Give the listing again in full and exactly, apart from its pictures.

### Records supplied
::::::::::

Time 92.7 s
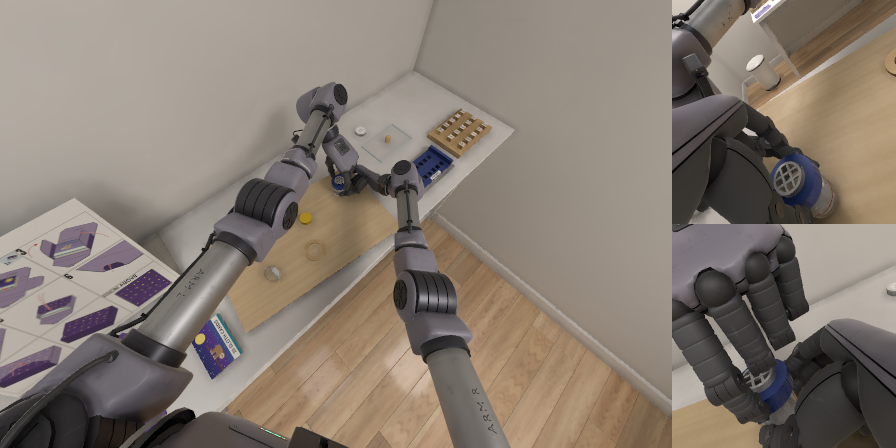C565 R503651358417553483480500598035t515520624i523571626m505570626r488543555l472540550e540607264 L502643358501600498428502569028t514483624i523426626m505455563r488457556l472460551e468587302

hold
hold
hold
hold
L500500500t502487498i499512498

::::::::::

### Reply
Time 92.7 s
C565 R503651358417553483480500598035t515520624i523571626m505570626r488543555l472540550e540607264 L502643358501600498428502569028t514483624i523426626m505455563r488457556l472460551e468587302

hold
hold
hold
hold
L500500500t502487498i499512498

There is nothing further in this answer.